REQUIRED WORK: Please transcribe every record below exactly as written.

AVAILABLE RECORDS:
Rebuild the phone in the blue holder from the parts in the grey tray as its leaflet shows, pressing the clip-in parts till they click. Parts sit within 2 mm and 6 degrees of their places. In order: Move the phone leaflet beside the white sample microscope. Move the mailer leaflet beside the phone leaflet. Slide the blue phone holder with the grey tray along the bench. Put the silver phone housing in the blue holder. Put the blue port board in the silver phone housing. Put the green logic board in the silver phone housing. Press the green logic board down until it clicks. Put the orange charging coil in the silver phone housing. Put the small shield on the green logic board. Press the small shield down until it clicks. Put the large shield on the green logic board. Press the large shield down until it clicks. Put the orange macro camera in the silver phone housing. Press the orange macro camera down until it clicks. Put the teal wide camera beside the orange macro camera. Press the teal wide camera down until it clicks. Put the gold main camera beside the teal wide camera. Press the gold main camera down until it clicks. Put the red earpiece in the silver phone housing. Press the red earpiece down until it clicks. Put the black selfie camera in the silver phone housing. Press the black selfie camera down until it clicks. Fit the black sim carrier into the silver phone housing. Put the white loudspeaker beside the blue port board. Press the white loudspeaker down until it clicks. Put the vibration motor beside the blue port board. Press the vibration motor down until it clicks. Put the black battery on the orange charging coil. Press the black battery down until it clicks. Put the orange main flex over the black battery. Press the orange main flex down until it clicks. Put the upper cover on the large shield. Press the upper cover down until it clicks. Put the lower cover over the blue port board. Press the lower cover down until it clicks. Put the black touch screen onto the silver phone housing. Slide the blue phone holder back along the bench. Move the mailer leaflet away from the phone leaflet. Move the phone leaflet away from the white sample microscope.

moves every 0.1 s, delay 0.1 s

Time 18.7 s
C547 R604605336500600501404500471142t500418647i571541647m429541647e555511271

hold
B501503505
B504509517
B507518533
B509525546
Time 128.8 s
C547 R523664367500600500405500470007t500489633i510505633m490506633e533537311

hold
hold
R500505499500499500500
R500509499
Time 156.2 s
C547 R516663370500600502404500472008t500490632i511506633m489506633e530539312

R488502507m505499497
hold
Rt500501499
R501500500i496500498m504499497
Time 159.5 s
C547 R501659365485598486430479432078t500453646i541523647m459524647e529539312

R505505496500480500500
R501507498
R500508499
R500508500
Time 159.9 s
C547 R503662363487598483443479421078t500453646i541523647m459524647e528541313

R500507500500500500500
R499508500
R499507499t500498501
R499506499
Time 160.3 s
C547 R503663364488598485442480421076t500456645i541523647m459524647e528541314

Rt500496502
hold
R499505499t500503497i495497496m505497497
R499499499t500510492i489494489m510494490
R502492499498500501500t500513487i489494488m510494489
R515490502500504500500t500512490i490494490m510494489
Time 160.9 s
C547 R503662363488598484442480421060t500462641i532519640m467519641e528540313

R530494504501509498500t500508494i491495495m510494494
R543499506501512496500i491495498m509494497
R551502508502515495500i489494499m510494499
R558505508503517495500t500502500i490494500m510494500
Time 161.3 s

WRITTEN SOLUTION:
Rebuild the phone in the blue holder from the parts in the grey tray as its leaflet shows, pressing the clip-in parts till they click. Parts sit within 2 mm and 6 degrees of their places. In order: Move the phone leaflet beside the white sample microscope. Move the mailer leaflet beside the phone leaflet. Slide the blue phone holder with the grey tray along the bench. Put the silver phone housing in the blue holder. Put the blue port board in the silver phone housing. Put the green logic board in the silver phone housing. Press the green logic board down until it clicks. Put the orange charging coil in the silver phone housing. Put the small shield on the green logic board. Press the small shield down until it clicks. Put the large shield on the green logic board. Press the large shield down until it clicks. Put the orange macro camera in the silver phone housing. Press the orange macro camera down until it clicks. Put the teal wide camera beside the orange macro camera. Press the teal wide camera down until it clicks. Put the gold main camera beside the teal wide camera. Press the gold main camera down until it clicks. Put the red earpiece in the silver phone housing. Press the red earpiece down until it clicks. Put the black selfie camera in the silver phone housing. Press the black selfie camera down until it clicks. Fit the black sim carrier into the silver phone housing. Put the white loudspeaker beside the blue port board. Press the white loudspeaker down until it clicks. Put the vibration motor beside the blue port board. Press the vibration motor down until it clicks. Put the black battery on the orange charging coil. Press the black battery down until it clicks. Put the orange main flex over the black battery. Press the orange main flex down until it clicks. Put the upper cover on the large shield. Press the upper cover down until it clicks. Put the lower cover over the blue port board. Press the lower cover down until it clicks. Put the black touch screen onto the silver phone housing. Slide the blue phone holder back along the bench. Move the mailer leaflet away from the phone leaflet. Move the phone leaflet away from the white sample microscope.

moves every 0.1 s, delay 0.1 s

Time 18.7 s
C547 R604605336500600501404500471142t500418647i571541647m429541647e555511271

hold
B501503505
B504509517
B507518533
B509525546
Time 128.8 s
C547 R523664367500600500405500470007t500489633i510505633m490506633e533537311

hold
hold
R500505499500499500500
R500509499
Time 156.2 s
C547 R516663370500600502404500472008t500490632i511506633m489506633e530539312

R488502507m505499497
hold
Rt500501499
R501500500i496500498m504499497
Time 159.5 s
C547 R501659365485598486430479432078t500453646i541523647m459524647e529539312

R505505496500480500500
R501507498
R500508499
R500508500
Time 159.9 s
C547 R503662363487598483443479421078t500453646i541523647m459524647e528541313

R500507500500500500500
R499508500
R499507499t500498501
R499506499
Time 160.3 s
C547 R503663364488598485442480421076t500456645i541523647m459524647e528541314

Rt500496502
hold
R499505499t500503497i495497496m505497497
R499499499t500510492i489494489m510494490
R502492499498500501500t500513487i489494488m510494489
R515490502500504500500t500512490i490494490m510494489
Time 160.9 s
C547 R503662363488598484442480421060t500462641i532519640m467519641e528540313

R530494504501509498500t500508494i491495495m510494494
R543499506501512496500i491495498m509494497
R551502508502515495500i489494499m510494499
R558505508503517495500t500502500i490494500m510494500
Time 161.3 s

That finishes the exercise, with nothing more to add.